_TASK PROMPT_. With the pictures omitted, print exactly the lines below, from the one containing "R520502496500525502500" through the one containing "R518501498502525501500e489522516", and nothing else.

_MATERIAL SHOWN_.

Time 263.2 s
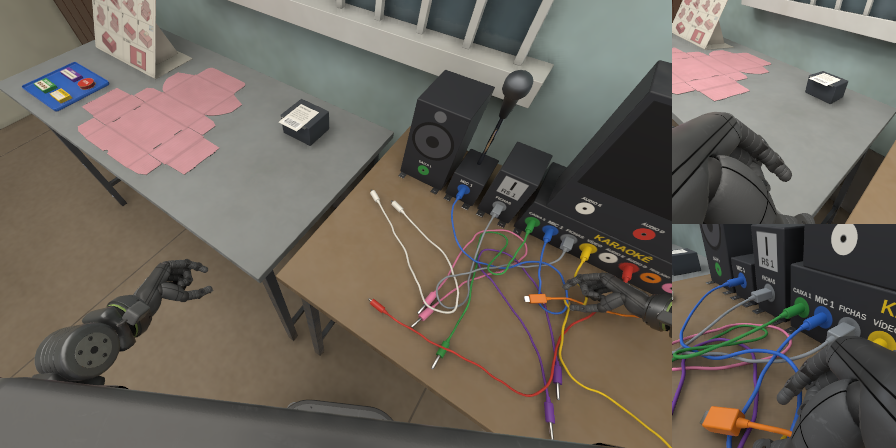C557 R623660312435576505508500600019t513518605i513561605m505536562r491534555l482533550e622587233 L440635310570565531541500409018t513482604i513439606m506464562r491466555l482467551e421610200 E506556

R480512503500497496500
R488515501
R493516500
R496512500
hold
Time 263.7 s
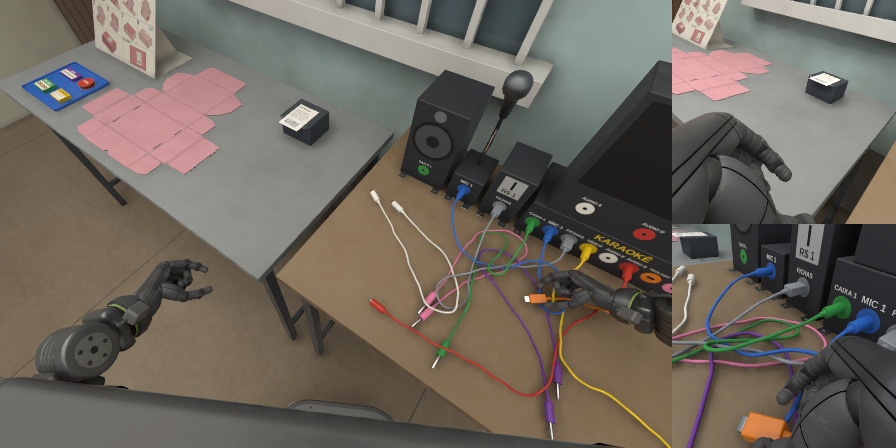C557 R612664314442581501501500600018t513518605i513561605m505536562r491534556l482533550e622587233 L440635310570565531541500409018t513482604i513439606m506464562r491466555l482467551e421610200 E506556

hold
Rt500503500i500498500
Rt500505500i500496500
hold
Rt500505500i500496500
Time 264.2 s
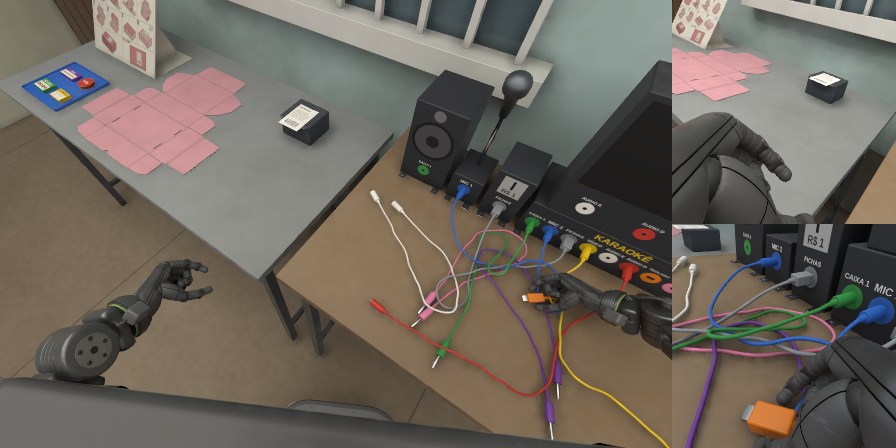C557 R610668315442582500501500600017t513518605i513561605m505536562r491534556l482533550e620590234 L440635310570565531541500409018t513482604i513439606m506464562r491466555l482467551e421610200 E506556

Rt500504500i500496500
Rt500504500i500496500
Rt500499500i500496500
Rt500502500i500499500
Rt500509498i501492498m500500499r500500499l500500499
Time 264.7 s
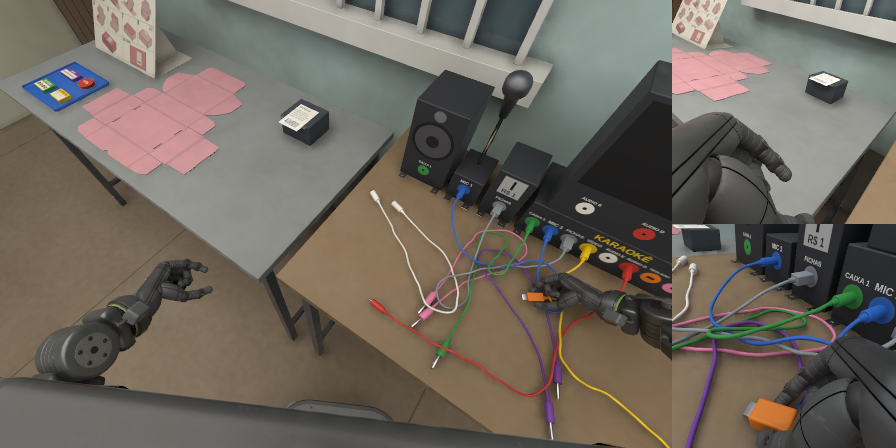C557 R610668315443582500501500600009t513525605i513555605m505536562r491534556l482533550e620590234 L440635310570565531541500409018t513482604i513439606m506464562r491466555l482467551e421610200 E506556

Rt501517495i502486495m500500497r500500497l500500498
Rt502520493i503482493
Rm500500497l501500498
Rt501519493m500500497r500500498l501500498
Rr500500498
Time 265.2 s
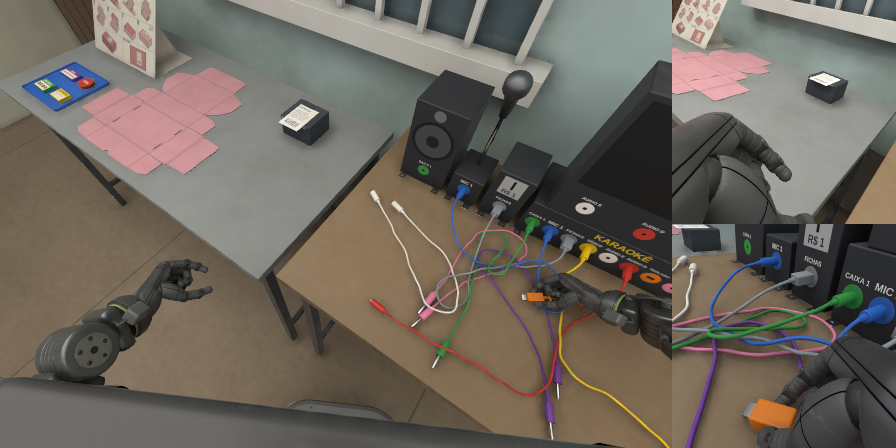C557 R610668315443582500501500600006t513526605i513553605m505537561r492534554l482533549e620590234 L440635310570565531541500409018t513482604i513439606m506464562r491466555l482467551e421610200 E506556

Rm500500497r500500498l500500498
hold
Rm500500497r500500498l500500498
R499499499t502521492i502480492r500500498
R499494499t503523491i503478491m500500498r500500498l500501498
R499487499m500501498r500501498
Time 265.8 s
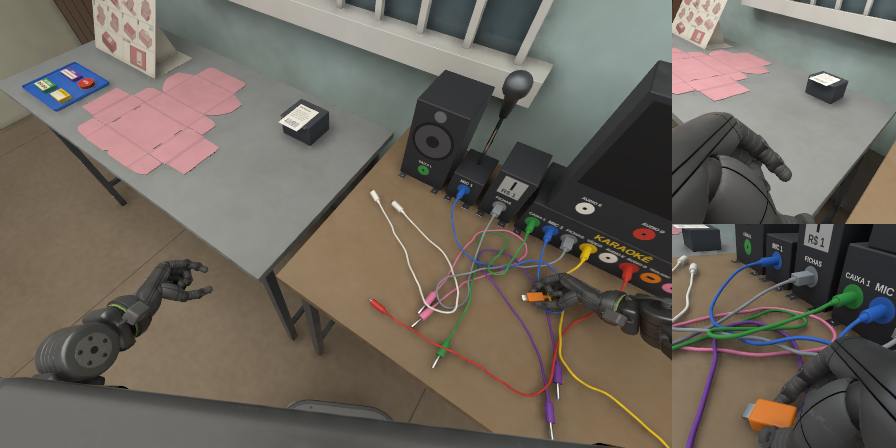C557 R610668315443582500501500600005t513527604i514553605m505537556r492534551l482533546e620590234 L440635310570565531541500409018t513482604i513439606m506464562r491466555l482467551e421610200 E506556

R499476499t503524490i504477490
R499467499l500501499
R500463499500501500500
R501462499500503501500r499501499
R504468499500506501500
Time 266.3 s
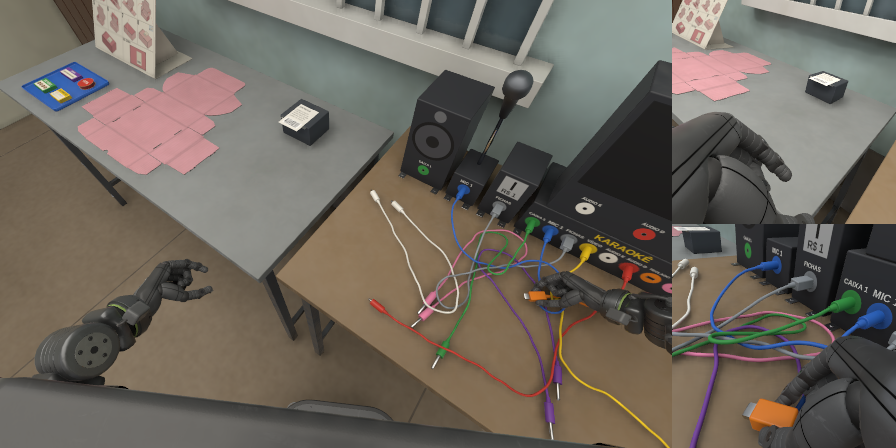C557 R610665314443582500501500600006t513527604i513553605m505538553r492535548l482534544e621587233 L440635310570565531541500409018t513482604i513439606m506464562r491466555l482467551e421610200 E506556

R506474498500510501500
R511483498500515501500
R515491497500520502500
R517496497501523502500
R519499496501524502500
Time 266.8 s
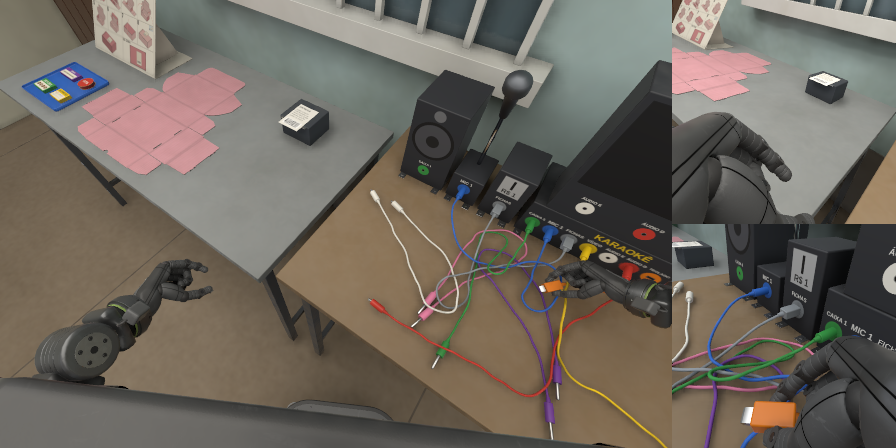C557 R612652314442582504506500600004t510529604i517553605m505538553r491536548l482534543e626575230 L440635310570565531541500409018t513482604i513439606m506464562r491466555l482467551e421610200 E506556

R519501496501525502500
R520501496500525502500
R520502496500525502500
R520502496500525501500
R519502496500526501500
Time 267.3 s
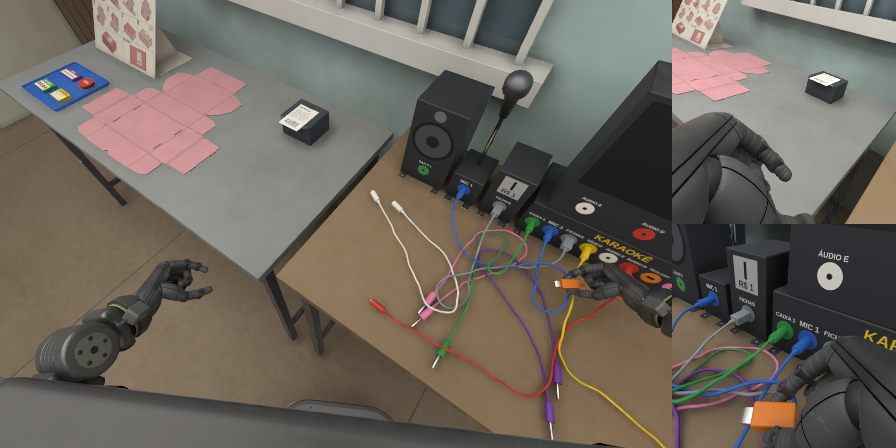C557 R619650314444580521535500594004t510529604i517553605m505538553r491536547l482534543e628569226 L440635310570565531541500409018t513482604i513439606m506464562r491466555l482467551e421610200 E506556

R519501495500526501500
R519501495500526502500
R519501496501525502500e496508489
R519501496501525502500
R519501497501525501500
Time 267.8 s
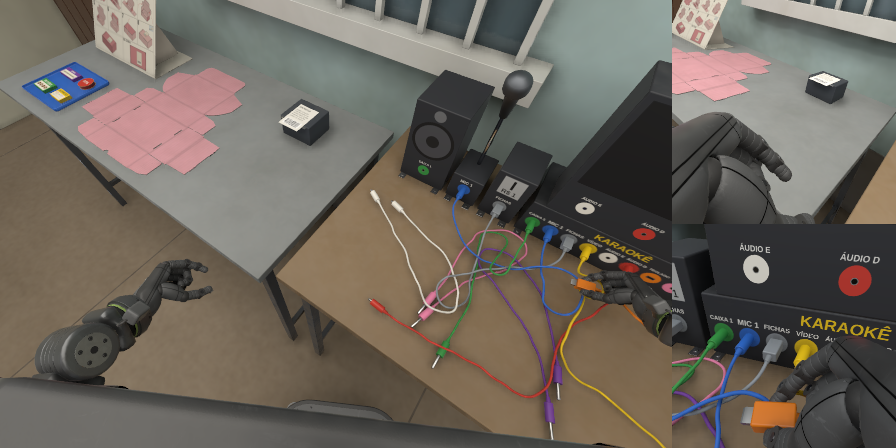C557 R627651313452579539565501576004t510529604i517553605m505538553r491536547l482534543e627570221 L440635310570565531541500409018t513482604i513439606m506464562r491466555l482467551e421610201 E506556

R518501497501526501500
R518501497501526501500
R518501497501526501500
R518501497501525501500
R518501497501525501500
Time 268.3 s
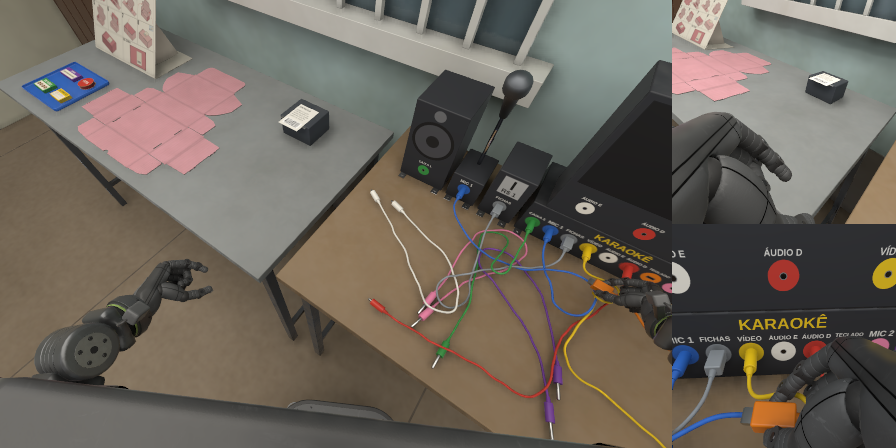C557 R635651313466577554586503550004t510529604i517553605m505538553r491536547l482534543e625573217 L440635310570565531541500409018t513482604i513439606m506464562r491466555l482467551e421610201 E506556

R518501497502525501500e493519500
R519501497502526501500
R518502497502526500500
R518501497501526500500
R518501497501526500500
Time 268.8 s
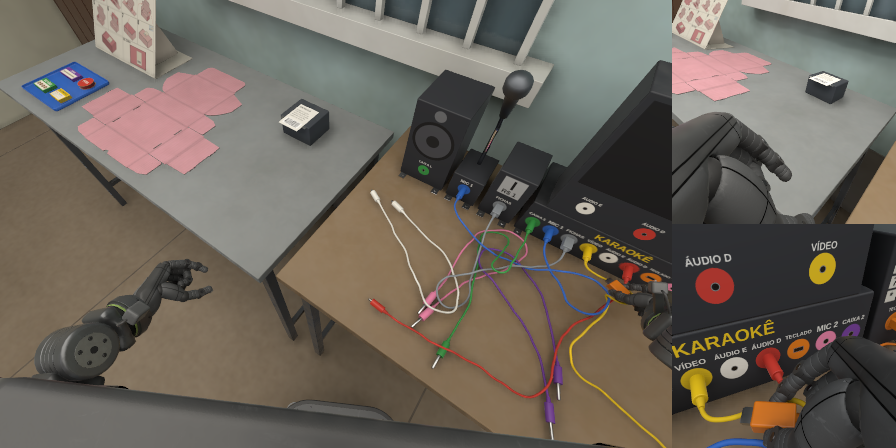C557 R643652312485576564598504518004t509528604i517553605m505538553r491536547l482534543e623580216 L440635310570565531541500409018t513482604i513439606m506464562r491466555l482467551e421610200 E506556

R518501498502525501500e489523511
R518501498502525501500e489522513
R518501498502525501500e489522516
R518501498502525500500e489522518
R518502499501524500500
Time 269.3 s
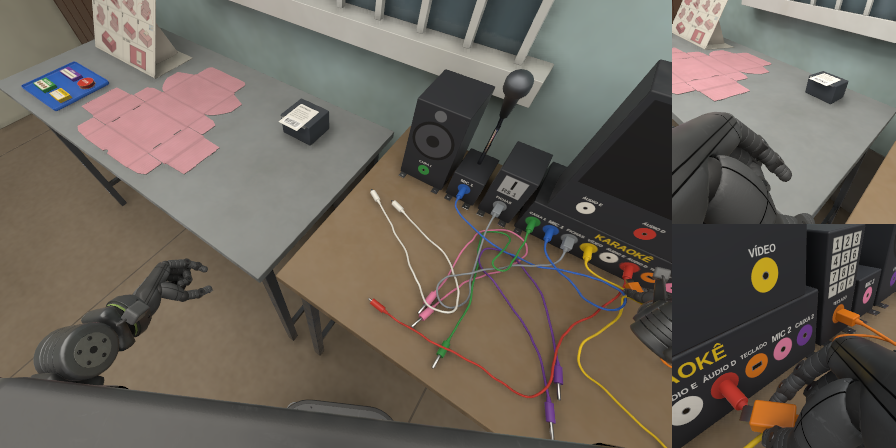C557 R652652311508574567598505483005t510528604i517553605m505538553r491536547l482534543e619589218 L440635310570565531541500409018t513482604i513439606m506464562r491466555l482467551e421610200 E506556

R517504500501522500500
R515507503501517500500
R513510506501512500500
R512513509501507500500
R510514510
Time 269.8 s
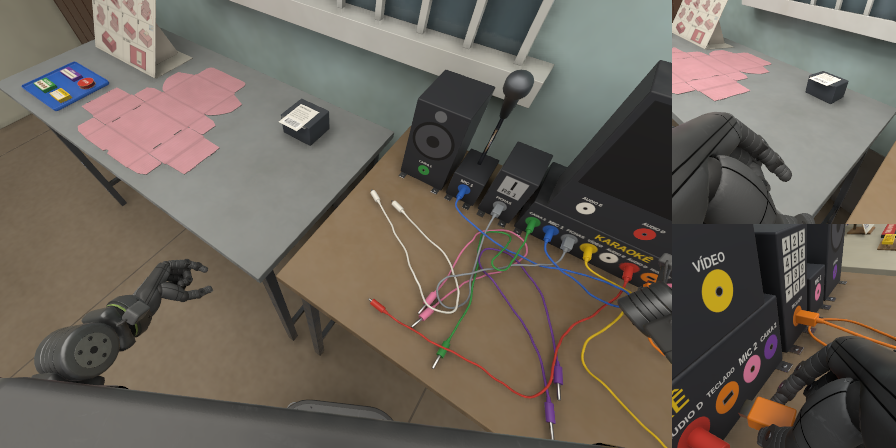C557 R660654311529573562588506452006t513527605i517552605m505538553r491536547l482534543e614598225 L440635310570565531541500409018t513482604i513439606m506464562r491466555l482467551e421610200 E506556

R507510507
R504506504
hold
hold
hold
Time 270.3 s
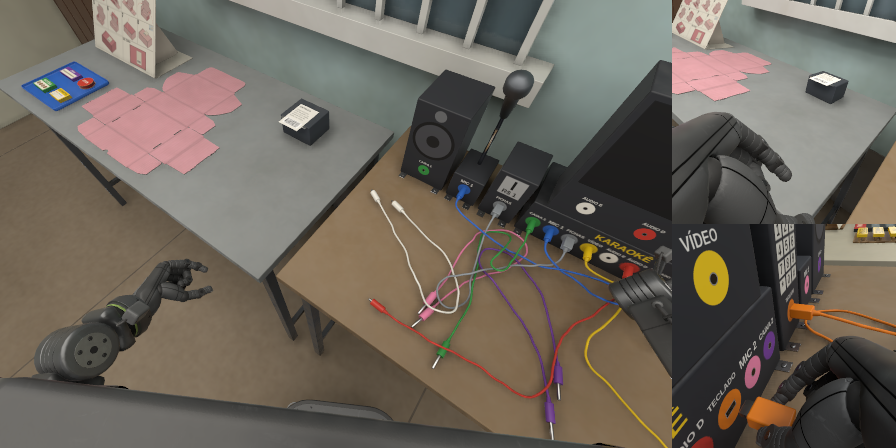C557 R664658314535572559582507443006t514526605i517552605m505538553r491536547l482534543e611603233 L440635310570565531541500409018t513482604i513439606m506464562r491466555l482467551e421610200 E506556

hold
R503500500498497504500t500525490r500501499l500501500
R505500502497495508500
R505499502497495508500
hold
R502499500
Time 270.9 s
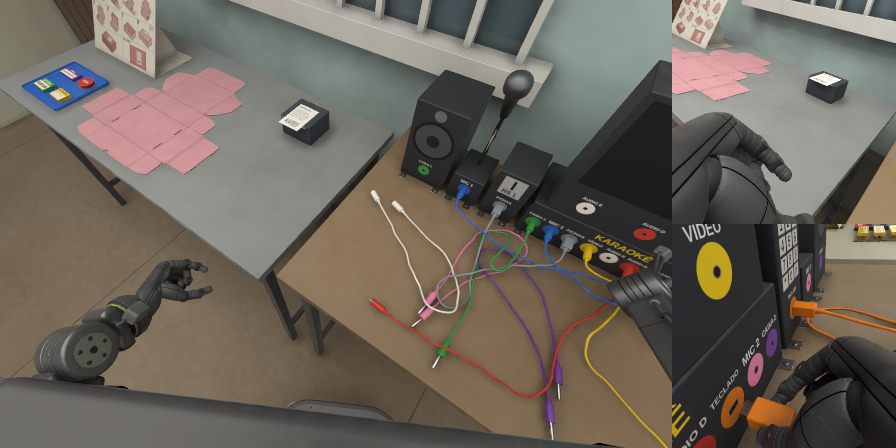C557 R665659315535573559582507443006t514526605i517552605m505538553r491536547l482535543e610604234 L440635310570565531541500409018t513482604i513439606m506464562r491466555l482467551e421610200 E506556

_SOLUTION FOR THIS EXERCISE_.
R520502496500525502500
R520502496500525501500
R519502496500526501500
Time 267.3 s
C557 R619650314444580521535500594004t510529604i517553605m505538553r491536547l482534543e628569226 L440635310570565531541500409018t513482604i513439606m506464562r491466555l482467551e421610200 E506556

R519501495500526501500
R519501495500526502500
R519501496501525502500e496508489
R519501496501525502500
R519501497501525501500
Time 267.8 s
C557 R627651313452579539565501576004t510529604i517553605m505538553r491536547l482534543e627570221 L440635310570565531541500409018t513482604i513439606m506464562r491466555l482467551e421610201 E506556

R518501497501526501500
R518501497501526501500
R518501497501526501500
R518501497501525501500
R518501497501525501500
Time 268.3 s
C557 R635651313466577554586503550004t510529604i517553605m505538553r491536547l482534543e625573217 L440635310570565531541500409018t513482604i513439606m506464562r491466555l482467551e421610201 E506556

R518501497502525501500e493519500
R519501497502526501500
R518502497502526500500
R518501497501526500500
R518501497501526500500
Time 268.8 s
C557 R643652312485576564598504518004t509528604i517553605m505538553r491536547l482534543e623580216 L440635310570565531541500409018t513482604i513439606m506464562r491466555l482467551e421610200 E506556

R518501498502525501500e489523511
R518501498502525501500e489522513
R518501498502525501500e489522516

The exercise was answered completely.